Currently, a limited number of compounds have shown clinical efficacy in the treatment of IBD. These include corticosteroids, 5-aminosalicylic acid (5-ASA), methotrexate (MTX) and 6-mercaptopurine (6-MP).15-17 Studies in animal models of intestinal inflammation have shown that some of these agents can profoundly attenuate the recruitment of leucocytes,18 19raising the possibility that these drugs might exert their beneficial effects by inhibiting the expression of ECAMs.
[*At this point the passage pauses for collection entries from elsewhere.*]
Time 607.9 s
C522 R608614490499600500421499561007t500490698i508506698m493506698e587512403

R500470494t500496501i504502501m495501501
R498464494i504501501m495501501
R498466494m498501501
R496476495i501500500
Recently, a novel approach has been developed to quantify the expression of ECAMs in different vascular beds of the rat and mouse.12-14 This technique, based on the use of radiolabelled monoclonal antibodies directed against specific adhesion glycoproteins, has been used in studies designed to define the influence of cytokines and bacterial endotoxin on the expression of P- and E-selectin, ICAM-1, and VCAM-1 in the gastrointestinal vasculature. In the present study, the dual radiolabelled monoclonal antibody technique was used to determine whether drugs that are commonly used for the treatment of IBD—that is corticosteroids, 5-ASA, MTX, and 6-MP, alter the expression of ECAMs elicited bySalmonella abortus equii.

Methods

MONOCLONAL ANTIBODIES

The binding monoclonal antibodies used for the in vivo assessment of P-selectin, E-selectin, ICAM-1, and VCAM-1 expression were: RB40.34, a rat IgG1 against mouse P-selectin (PharMingen Inc., San Diego, California, USA)13 20; 10E6, a rat IgG2 against mouse E-selectin13 21; YN-1, a rat IgG2b directed against mouse ICAM-1 (provided by Bayer Corporation, West Haven, Connecticut, USA)14 22; and MK1.9.1, a rat IgG1 targeted against mouse VCAM-1 (provided by Bayer Corporation, West Haven, Connecticut, USA).14 23 24 P-23, a non-binding murine IgG1 against human P-selectin (Pharmacia-Upjohn, Kalamazoo, Michigan, USA) was also used in the experimental protocols.25

RADIO-IODINATION OF THE MONOCLONAL ANTIBODIES

All the binding monoclonal antibodies, RB40.34, 10E6, YN-1, and MK1.9.1, and the non-binding monoclonal antibody, P-23, were radiolabelled with 125I and 131I (Du Pont NEN, Boston, Massachusetts, USA) respectively, using the iodogen method.26 Briefly, 250 μg of protein was incubated with 250 μCi of sodium 125I (or sodium 131I) and 125 μg of iodogen at 4°C for 12 minutes. Phosphate buffered saline (PBS) was added to bring the total volume to 2.5 ml. The radiolabelled monoclonal antibody was then separated from free 125I by gel filtration on a Sephadex PD-10 column (Pharmacia LKB, Uppsala, Sweden). Phosphate buffer with 1% bovine serum albumin (BSA) was used to equilibrate the column and to elute the radiolabelled antibody. Two 2.5 ml fractions were collected with the second fraction containing the labelled monoclonal antibody. This technique has been previously used for the preparation of both antirat and antimouse ECAM binding monoclonal antibodies.12-14 Radiolabelled monoclonal antibodies were stored at 4°C. The monoclonal antibodies were dialysed at two week intervals after labelling to ensure minimal free radioactive iodine in the injection. However, less than 1% of the total activity of the protein fraction was recovered after extensive dialysis.

ANIMALS AND MATERIALS

Male C57Bl/6J mice (n=148) at 8–10 weeks of age were obtained from Harlan Sprague-Dawley, Inc. (Frederick, Maryland, USA) and maintained on normal rodent chow. Lipopolysaccharide (LPS) derived fromSalmonella abortus equii, and all chemicals used in buffer solutions were obtained from Sigma Chemical Co. (St Louis, Missouri, USA).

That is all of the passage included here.